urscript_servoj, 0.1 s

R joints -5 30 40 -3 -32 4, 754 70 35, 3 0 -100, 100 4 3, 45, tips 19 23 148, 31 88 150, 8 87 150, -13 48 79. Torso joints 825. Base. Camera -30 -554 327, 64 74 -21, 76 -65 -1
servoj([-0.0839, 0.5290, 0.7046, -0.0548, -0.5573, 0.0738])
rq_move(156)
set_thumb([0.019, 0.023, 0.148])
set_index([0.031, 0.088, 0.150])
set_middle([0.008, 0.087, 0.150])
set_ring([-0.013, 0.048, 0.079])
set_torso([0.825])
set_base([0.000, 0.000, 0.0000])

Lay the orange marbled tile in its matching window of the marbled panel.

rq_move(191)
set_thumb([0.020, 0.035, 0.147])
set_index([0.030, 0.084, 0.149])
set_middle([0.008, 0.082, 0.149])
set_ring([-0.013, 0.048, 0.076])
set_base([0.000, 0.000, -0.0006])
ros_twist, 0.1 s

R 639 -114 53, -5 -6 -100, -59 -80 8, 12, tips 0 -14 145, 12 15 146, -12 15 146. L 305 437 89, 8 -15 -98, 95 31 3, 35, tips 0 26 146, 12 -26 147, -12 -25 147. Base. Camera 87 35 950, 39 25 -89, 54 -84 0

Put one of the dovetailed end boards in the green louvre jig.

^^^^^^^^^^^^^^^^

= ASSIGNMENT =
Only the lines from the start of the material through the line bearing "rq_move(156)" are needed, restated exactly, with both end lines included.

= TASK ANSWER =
urscript_servoj, 0.1 s

R joints -5 30 40 -3 -32 4, 754 70 35, 3 0 -100, 100 4 3, 45, tips 19 23 148, 31 88 150, 8 87 150, -13 48 79. Torso joints 825. Base. Camera -30 -554 327, 64 74 -21, 76 -65 -1
servoj([-0.0839, 0.5290, 0.7046, -0.0548, -0.5573, 0.0738])
rq_move(156)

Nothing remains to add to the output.